Report: Factual Consistency Rate – Model Comparison

PreviousLLM benchmarksNextReport: Language Translation Ability – Model Comparison

Last updated 8 days ago

Was this helpful?

Factual Consistency Rate is a metric that measures how factually accurate a language model is in its responses based on verifiable sources. This is particularly important in systems that use retrieval-augmented generation (RAG), where the model is expected to summarize, rephrase, or answer questions grounded in known content. A higher score indicates that the model tends to stay closer to the factual content, while a lower score may suggest hallucinations – instances where the model fabricates information.

Interpretation of the Chart

The chart presents the Factual Consistency Rate for a range of language models:

Model

Factual Consistency Rate

EGPT A1

0.908

EGPT 2

0.869

EGPT 32B (preview)

0.867

Llama 3.3 70B Instruct

0.840

Cogito 32B Instruct

0.833

EGPT 0.6.4

0.830

Mistral Small 24B Instruct

0.829

Method

The scores were generated using a hallucination evaluation model. All language models were quantized and evaluated on the same dataset, consisting of over 1,000 examples. Each language model generates a summary based on a given source from the dataset. The evaluation model then assigns higher scores to source–summary pairs that are factually consistent. The values shown in the plot represent the average score across the dataset.

Analysis

  1. EGPT A1 achieves the highest score with an average Factual Consistency Rate of 0.908. This indicates a very low rate of factual errors and strong reliability.

  2. The EGPT series overall (versions 0.6.4, 2, 32B, and A1) consistently scores high, showing clear improvements across versions. A1 stands out as the most refined iteration.

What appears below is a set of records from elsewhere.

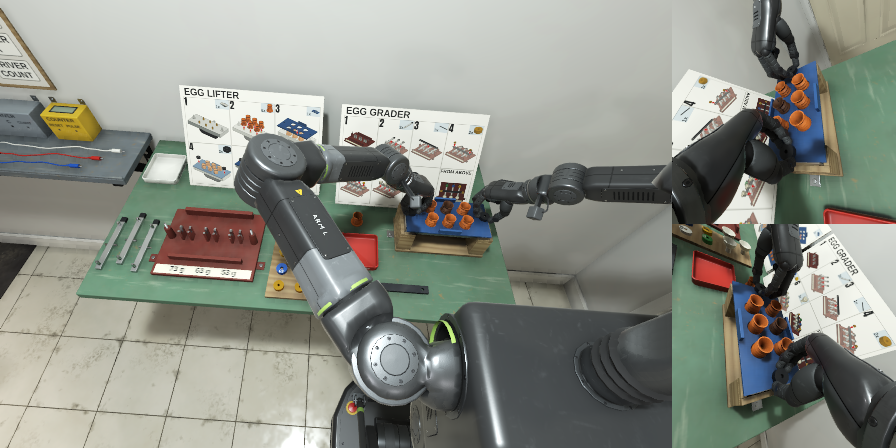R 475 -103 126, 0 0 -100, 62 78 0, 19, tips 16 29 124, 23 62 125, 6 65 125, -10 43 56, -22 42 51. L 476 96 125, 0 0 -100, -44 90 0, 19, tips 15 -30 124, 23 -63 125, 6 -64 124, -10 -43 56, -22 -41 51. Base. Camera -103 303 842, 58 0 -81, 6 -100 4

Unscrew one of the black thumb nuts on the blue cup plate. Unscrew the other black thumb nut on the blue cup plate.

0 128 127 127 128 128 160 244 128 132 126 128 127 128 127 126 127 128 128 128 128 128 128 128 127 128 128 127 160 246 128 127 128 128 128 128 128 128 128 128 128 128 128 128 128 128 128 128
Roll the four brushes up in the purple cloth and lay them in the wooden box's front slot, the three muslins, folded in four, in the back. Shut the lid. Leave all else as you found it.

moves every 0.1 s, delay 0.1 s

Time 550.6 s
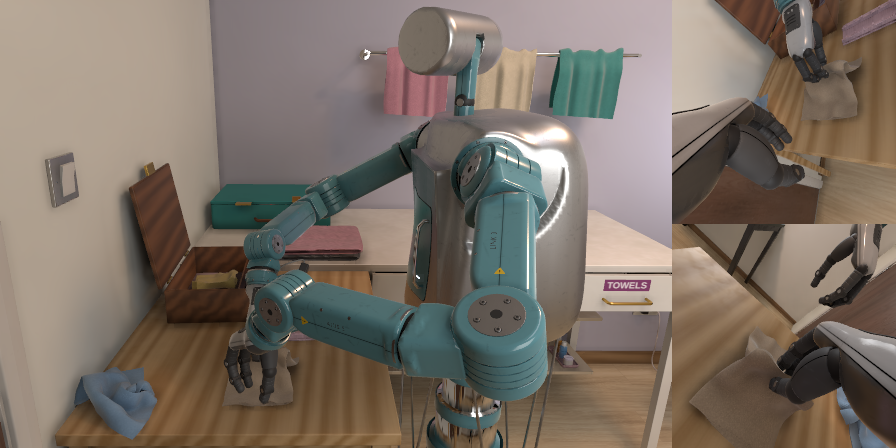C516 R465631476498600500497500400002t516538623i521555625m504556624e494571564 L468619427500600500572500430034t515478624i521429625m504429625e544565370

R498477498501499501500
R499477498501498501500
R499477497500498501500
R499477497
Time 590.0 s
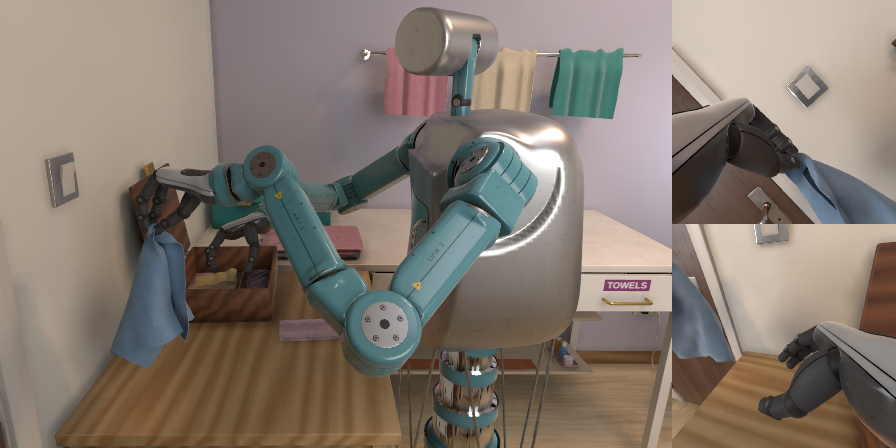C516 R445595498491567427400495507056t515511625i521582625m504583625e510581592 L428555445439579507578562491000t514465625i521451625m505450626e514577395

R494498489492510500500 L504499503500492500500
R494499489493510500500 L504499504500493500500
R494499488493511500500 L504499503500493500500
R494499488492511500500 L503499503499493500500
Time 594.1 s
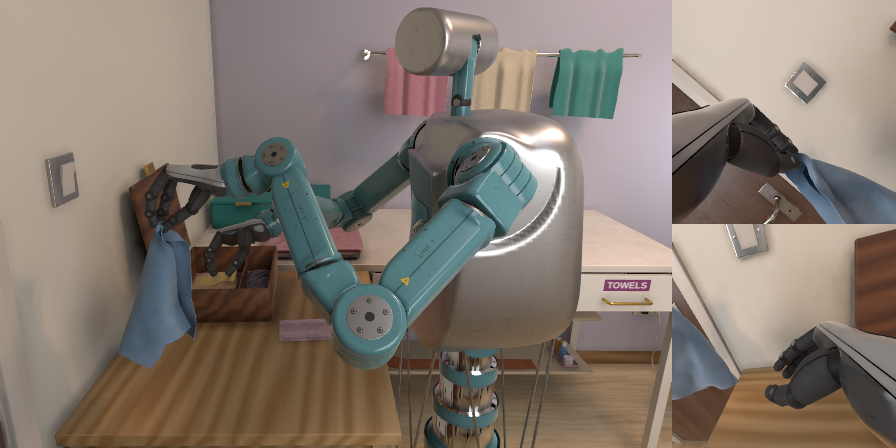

  3. Other models such as Llama 3.3 70B Instruct and Cogito 32B Instruct trail slightly behind the EGPT models but still maintain a good level of factual consistency (around 0.83–0.84).

  4. Mistral Small 24B Instruct has the lowest score in this comparison (0.829), though the difference is relatively minor compared to the rest.

Conclusion

Factual Consistency Rate is a critical quality metric for language models deployed in information-sensitive applications such as customer support, healthcare advice, and legal text generation. In this comparison, EGPT A1 stands out as the most reliable model for generating fact-based responses, followed closely by other EGPT variants, then Llama and Cogito.

For use cases where factual correctness is essential, models with a Factual Consistency Rate above 0.86 should be strongly considered. It is also recommended to combine these models with monitoring tools, evaluation pipelines, and human review when needed, depending on the domain.